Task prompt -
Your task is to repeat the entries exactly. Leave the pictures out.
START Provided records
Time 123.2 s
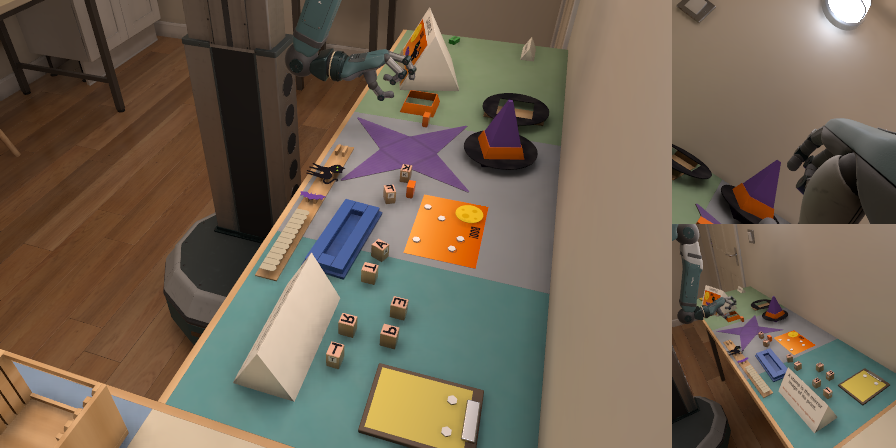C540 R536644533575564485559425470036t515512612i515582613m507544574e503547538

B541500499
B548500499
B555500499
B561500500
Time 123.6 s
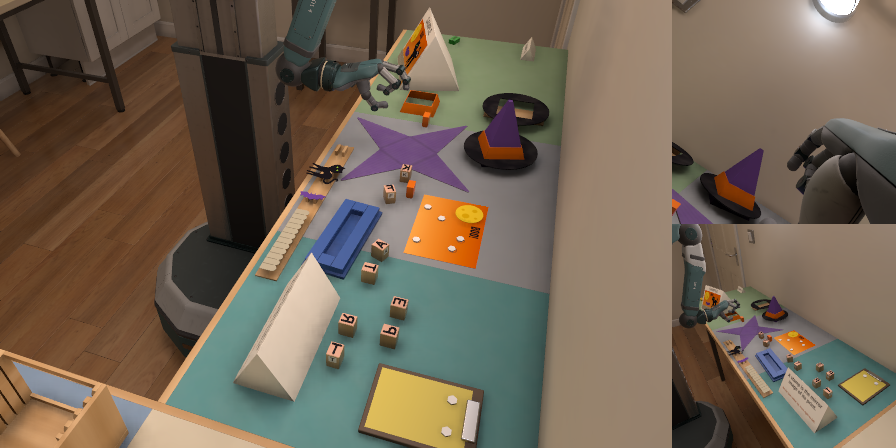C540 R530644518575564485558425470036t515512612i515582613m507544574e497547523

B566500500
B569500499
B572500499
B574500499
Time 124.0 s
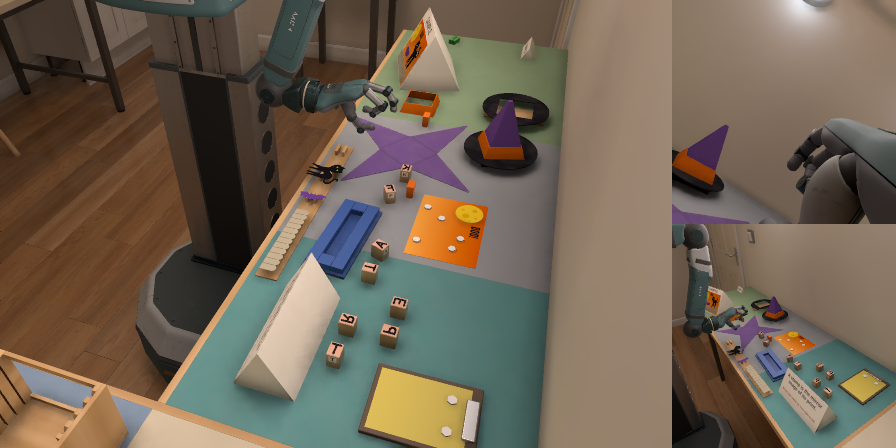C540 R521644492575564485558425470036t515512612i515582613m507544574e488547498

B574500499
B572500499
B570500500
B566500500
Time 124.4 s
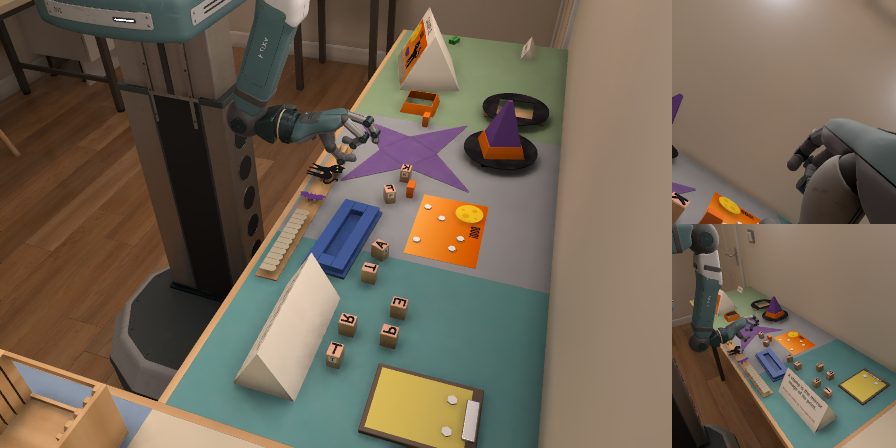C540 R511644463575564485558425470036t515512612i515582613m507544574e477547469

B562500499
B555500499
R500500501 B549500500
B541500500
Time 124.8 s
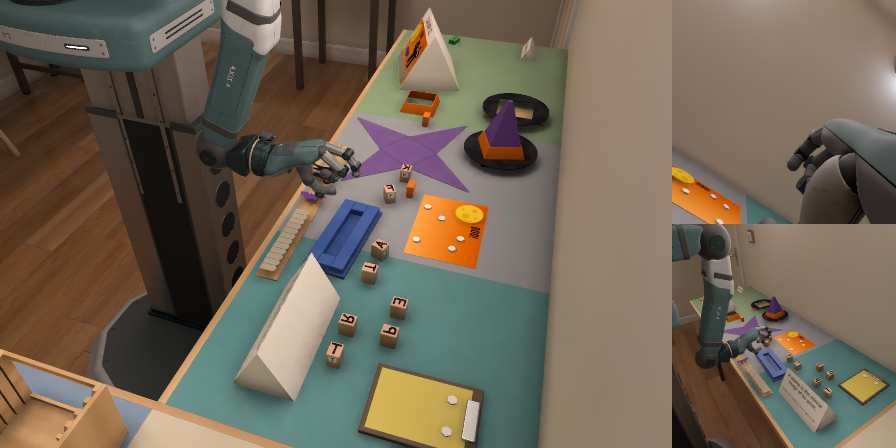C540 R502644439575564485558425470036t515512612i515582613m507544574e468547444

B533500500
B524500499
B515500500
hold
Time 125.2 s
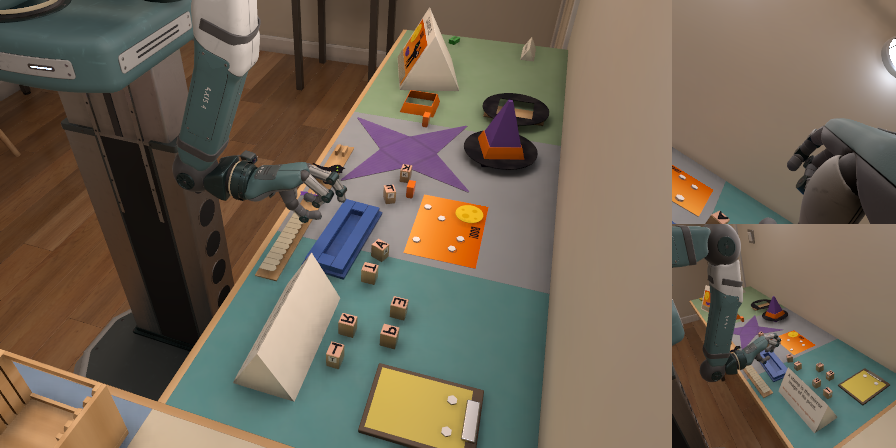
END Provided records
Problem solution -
Time 123.2 s
C540 R536644533575564485559425470036t515512612i515582613m507544574e503547538

B541500499
B548500499
B555500499
B561500500
Time 123.6 s
C540 R530644518575564485558425470036t515512612i515582613m507544574e497547523

B566500500
B569500499
B572500499
B574500499
Time 124.0 s
C540 R521644492575564485558425470036t515512612i515582613m507544574e488547498

B574500499
B572500499
B570500500
B566500500
Time 124.4 s
C540 R511644463575564485558425470036t515512612i515582613m507544574e477547469

B562500499
B555500499
R500500501 B549500500
B541500500
Time 124.8 s
C540 R502644439575564485558425470036t515512612i515582613m507544574e468547444

B533500500
B524500499
B515500500
hold
Time 125.2 s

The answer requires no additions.